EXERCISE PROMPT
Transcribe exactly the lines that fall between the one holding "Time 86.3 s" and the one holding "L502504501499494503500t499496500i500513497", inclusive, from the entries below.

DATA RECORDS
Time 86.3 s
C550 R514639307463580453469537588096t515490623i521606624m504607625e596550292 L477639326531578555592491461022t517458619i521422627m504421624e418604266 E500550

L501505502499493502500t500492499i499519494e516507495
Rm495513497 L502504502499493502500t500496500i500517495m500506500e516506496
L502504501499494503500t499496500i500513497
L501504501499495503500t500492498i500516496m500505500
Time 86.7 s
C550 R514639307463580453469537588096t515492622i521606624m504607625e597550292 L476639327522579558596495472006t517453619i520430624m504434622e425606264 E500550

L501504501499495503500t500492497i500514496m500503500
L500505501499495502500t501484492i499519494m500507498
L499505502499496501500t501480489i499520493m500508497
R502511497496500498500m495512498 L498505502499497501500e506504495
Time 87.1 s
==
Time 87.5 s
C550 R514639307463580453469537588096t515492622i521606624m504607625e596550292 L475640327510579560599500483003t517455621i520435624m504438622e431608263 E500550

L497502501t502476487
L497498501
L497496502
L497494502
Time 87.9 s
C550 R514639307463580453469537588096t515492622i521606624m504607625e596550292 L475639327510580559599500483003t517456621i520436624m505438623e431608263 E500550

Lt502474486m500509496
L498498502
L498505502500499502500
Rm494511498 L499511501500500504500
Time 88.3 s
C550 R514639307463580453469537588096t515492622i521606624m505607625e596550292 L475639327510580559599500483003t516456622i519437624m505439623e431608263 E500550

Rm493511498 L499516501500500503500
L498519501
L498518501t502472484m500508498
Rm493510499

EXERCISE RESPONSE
Time 86.3 s
C550 R514639307463580453469537588096t515490623i521606624m504607625e596550292 L477639326531578555592491461022t517458619i521422627m504421624e418604266 E500550

L501505502499493502500t500492499i499519494e516507495
Rm495513497 L502504502499493502500t500496500i500517495m500506500e516506496
L502504501499494503500t499496500i500513497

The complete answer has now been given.